Patients With New York Heart Association (NYHA) Functional Class Change (Improved or Worsened) From Baseline to Day 28
Time Frame: From baseline to 28 days (+3 days)
Disease severity was assessed by NYHA classification of PAH criteria: Class I: no limitation of physical activity (PA). Ordinary PA: no undue dyspnea/fatigue, chest pain, near syncope. Class II: slight limitation of PA. Comfortable at rest. Ordinary PA: undue dyspnea/fatigue, chest pain, near syncope. Class III: marked limitation of PA. Comfortable at rest. Less than ordinary PA: undue dyspnea/fatigue, chest pain, near syncope. Class IV: inability to carry out PA without symptoms. Right heart failure. Dyspnea/fatigue may even have been present at rest. Discomfort increased by any PA.

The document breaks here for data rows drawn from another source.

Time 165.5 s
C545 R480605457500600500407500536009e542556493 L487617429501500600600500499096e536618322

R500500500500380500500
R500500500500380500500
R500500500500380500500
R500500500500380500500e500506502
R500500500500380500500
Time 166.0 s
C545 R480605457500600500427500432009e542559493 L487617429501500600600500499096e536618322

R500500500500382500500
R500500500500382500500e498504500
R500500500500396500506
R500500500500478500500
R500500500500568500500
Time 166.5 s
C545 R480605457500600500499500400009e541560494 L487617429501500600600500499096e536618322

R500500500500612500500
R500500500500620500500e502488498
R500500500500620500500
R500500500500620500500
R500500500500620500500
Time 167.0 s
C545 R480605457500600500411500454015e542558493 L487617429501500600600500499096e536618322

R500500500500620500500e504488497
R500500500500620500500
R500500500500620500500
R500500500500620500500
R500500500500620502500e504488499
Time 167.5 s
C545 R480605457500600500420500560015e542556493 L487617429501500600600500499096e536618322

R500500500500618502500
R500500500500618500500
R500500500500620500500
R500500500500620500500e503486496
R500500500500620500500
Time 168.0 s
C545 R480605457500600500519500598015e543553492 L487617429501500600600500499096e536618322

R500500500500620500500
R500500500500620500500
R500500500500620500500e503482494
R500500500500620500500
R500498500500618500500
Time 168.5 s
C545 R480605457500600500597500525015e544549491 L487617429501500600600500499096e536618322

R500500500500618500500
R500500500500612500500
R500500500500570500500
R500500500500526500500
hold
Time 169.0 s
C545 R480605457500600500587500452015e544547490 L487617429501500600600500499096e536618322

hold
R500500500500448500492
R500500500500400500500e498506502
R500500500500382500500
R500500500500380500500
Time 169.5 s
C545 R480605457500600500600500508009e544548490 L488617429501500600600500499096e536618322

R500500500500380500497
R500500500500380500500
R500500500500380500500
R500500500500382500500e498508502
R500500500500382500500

Percentage Central Venous Blood Oxygen Saturation (ScVO2) - Baseline and Day 28
Time Frame: Baseline and 28 days
Central venous blood oxygen saturation assessment was performed only in specific centers. Measurements for ScVO2 were performed during the inpatient hospitalization period on Day 1 (prior to drug initiation) and on Day 28 (EOT). Samples for ScVO2 were obtained by aspirating blood from the indwelling central venous catheter. After the sample had been drawn, the catheter was primed with study drug in order to refill the lumen to avoid interruption in treatment and sudden decompensation.
Blood Pressure - Baseline and Day 28
Time Frame: Baseline and 28 days
Blood pressure (systolic and diastolic) were measured indirectly using an automatic oscillometric device, on the same arm for each measurement. The Blood Pressure was assessed at baseline and at Day 28 (End of Study Treatment visit).
Heart Rate - Baseline and Day 28
Time Frame: Baseline and 28 days
Heart rate was measured indirectly using an automatic oscillometric device, on the same arm for each measurement. The Heart Rate was assessed at Baseline and at Day 28 (End of Study Treatment visit).
Body Weight - Baseline and Day 28
Time Frame: Baseline and 28 days
Body weight was measured both at baseline and day 28.